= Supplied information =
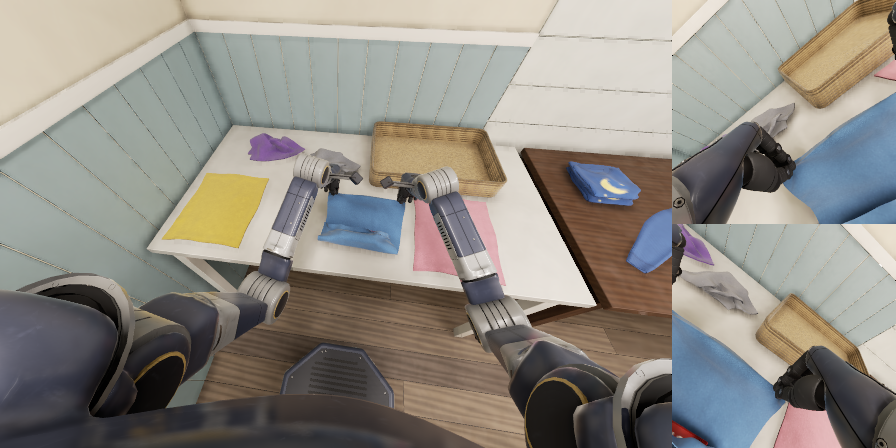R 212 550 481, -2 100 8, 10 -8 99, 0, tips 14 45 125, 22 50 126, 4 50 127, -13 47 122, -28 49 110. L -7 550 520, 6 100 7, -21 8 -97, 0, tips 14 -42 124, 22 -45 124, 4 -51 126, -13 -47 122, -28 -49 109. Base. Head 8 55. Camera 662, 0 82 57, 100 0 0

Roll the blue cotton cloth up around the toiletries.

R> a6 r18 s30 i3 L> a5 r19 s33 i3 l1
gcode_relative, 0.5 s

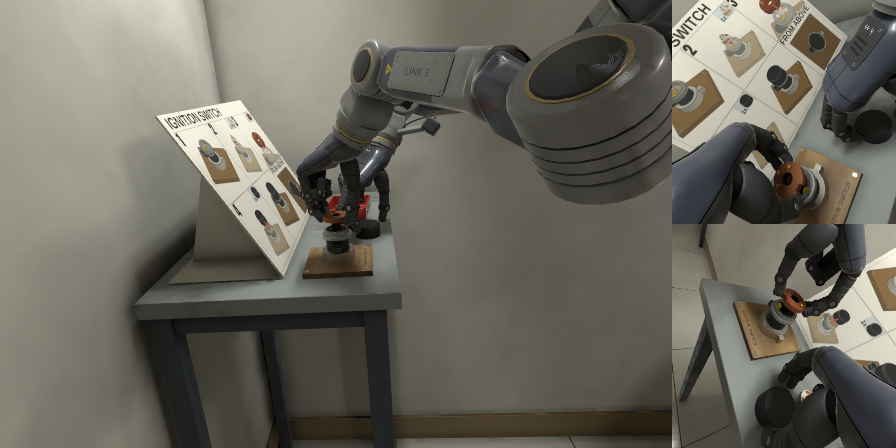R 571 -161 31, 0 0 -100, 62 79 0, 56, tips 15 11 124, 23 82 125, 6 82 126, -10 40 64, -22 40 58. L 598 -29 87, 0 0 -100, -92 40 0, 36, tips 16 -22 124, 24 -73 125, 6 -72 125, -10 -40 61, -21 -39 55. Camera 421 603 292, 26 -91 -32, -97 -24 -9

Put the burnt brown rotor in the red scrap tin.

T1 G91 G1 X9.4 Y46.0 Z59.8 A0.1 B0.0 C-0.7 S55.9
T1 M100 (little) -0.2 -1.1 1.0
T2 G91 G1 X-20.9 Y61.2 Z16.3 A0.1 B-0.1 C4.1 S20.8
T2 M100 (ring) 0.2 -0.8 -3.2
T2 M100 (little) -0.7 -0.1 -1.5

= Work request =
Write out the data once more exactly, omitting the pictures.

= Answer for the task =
R 212 550 481, -2 100 8, 10 -8 99, 0, tips 14 45 125, 22 50 126, 4 50 127, -13 47 122, -28 49 110. L -7 550 520, 6 100 7, -21 8 -97, 0, tips 14 -42 124, 22 -45 124, 4 -51 126, -13 -47 122, -28 -49 109. Base. Head 8 55. Camera 662, 0 82 57, 100 0 0

Roll the blue cotton cloth up around the toiletries.

R> a6 r18 s30 i3 L> a5 r19 s33 i3 l1
gcode_relative, 0.5 s

R 571 -161 31, 0 0 -100, 62 79 0, 56, tips 15 11 124, 23 82 125, 6 82 126, -10 40 64, -22 40 58. L 598 -29 87, 0 0 -100, -92 40 0, 36, tips 16 -22 124, 24 -73 125, 6 -72 125, -10 -40 61, -21 -39 55. Camera 421 603 292, 26 -91 -32, -97 -24 -9

Put the burnt brown rotor in the red scrap tin.

T1 G91 G1 X9.4 Y46.0 Z59.8 A0.1 B0.0 C-0.7 S55.9
T1 M100 (little) -0.2 -1.1 1.0
T2 G91 G1 X-20.9 Y61.2 Z16.3 A0.1 B-0.1 C4.1 S20.8
T2 M100 (ring) 0.2 -0.8 -3.2
T2 M100 (little) -0.7 -0.1 -1.5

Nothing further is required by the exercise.